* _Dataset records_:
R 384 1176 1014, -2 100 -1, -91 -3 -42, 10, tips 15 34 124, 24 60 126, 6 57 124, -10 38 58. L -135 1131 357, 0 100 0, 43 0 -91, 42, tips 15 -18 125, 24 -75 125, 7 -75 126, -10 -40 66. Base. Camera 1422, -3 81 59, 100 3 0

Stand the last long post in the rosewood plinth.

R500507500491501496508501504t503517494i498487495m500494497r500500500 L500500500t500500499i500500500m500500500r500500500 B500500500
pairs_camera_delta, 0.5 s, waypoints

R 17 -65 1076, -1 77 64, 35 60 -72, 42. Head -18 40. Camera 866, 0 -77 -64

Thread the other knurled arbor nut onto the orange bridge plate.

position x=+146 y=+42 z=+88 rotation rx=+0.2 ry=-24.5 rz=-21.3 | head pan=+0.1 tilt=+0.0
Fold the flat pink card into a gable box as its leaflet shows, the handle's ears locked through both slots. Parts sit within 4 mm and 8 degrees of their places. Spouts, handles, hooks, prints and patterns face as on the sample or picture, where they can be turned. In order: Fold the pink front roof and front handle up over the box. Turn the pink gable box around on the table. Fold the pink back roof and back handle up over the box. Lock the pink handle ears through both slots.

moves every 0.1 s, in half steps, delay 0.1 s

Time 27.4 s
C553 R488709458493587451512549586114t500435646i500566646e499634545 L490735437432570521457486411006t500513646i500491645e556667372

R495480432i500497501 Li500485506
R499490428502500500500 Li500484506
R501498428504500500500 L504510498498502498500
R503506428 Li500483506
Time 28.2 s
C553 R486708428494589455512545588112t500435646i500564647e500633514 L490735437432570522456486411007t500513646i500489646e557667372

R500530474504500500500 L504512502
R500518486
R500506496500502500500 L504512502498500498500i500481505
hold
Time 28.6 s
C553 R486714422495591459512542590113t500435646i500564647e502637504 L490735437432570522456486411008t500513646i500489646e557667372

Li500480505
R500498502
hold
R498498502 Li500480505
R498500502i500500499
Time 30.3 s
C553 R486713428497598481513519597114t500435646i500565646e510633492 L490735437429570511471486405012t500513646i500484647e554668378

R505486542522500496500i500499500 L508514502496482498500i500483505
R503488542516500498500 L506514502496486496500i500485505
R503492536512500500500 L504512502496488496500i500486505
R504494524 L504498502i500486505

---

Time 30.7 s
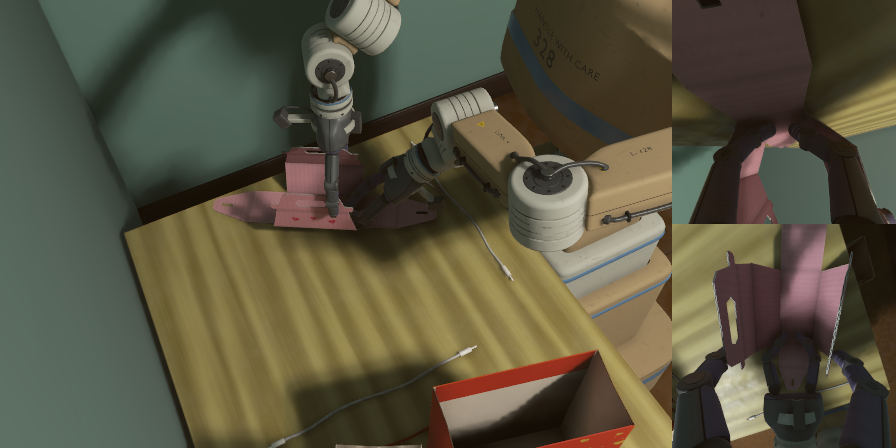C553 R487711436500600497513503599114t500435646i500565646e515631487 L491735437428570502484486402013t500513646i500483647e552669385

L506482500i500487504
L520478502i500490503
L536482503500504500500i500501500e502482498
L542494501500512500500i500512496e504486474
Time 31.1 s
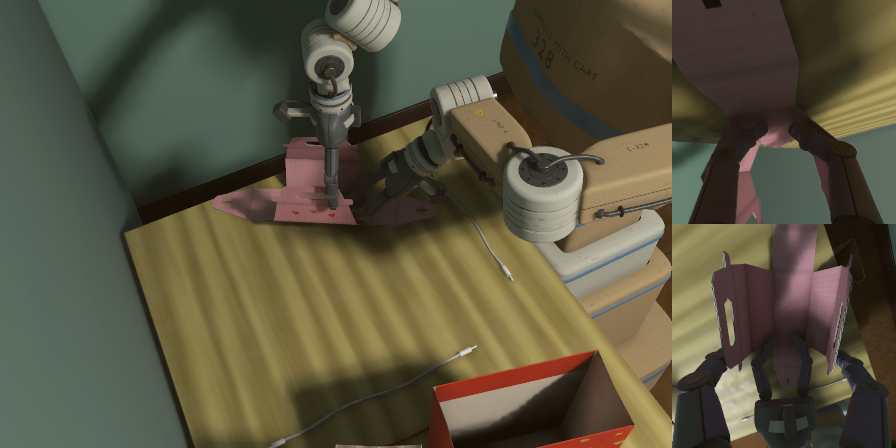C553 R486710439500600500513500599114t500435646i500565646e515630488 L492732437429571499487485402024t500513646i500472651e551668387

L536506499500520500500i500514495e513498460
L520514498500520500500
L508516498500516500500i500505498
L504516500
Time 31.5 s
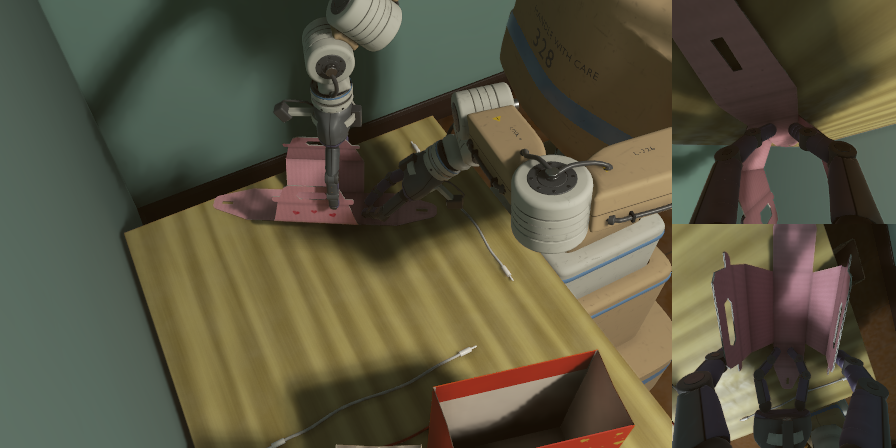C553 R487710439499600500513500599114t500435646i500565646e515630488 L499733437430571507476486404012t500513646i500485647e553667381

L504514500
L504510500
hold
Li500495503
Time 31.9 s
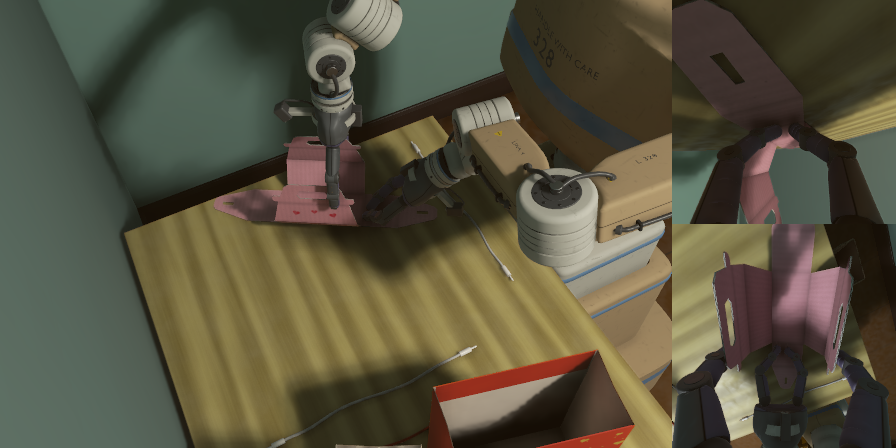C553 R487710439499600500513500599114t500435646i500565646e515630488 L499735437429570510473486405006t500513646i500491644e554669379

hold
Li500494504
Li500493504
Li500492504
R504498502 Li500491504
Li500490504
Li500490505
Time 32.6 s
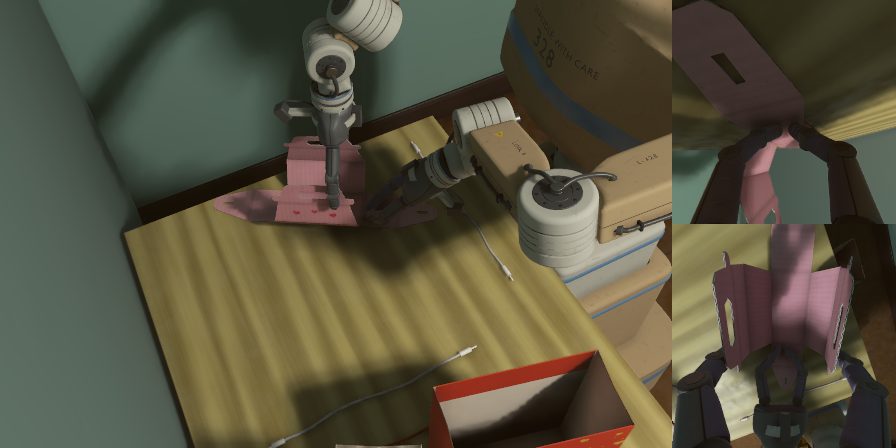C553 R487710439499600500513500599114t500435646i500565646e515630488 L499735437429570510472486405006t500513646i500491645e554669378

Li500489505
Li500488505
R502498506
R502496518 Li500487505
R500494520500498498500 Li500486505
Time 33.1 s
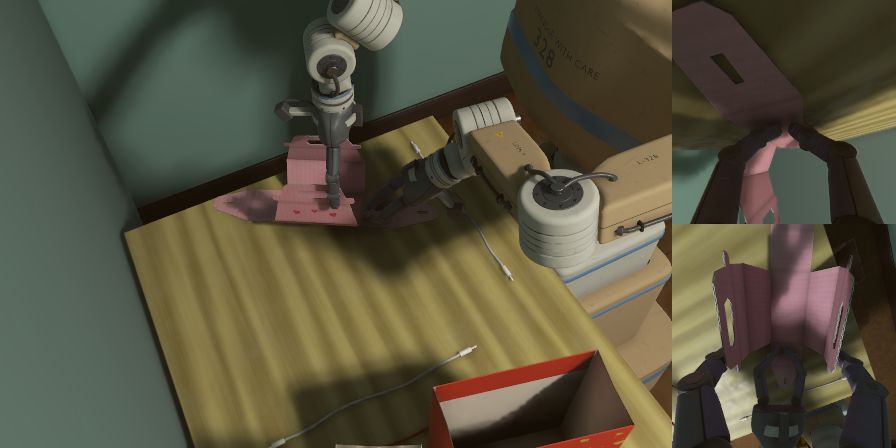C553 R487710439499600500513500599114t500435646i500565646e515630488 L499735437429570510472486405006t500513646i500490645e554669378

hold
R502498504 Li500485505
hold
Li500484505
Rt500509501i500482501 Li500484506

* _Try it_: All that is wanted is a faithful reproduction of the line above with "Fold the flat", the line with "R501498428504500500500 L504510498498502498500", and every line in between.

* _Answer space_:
Fold the flat pink card into a gable box as its leaflet shows, the handle's ears locked through both slots. Parts sit within 4 mm and 8 degrees of their places. Spouts, handles, hooks, prints and patterns face as on the sample or picture, where they can be turned. In order: Fold the pink front roof and front handle up over the box. Turn the pink gable box around on the table. Fold the pink back roof and back handle up over the box. Lock the pink handle ears through both slots.

moves every 0.1 s, in half steps, delay 0.1 s

Time 27.4 s
C553 R488709458493587451512549586114t500435646i500566646e499634545 L490735437432570521457486411006t500513646i500491645e556667372

R495480432i500497501 Li500485506
R499490428502500500500 Li500484506
R501498428504500500500 L504510498498502498500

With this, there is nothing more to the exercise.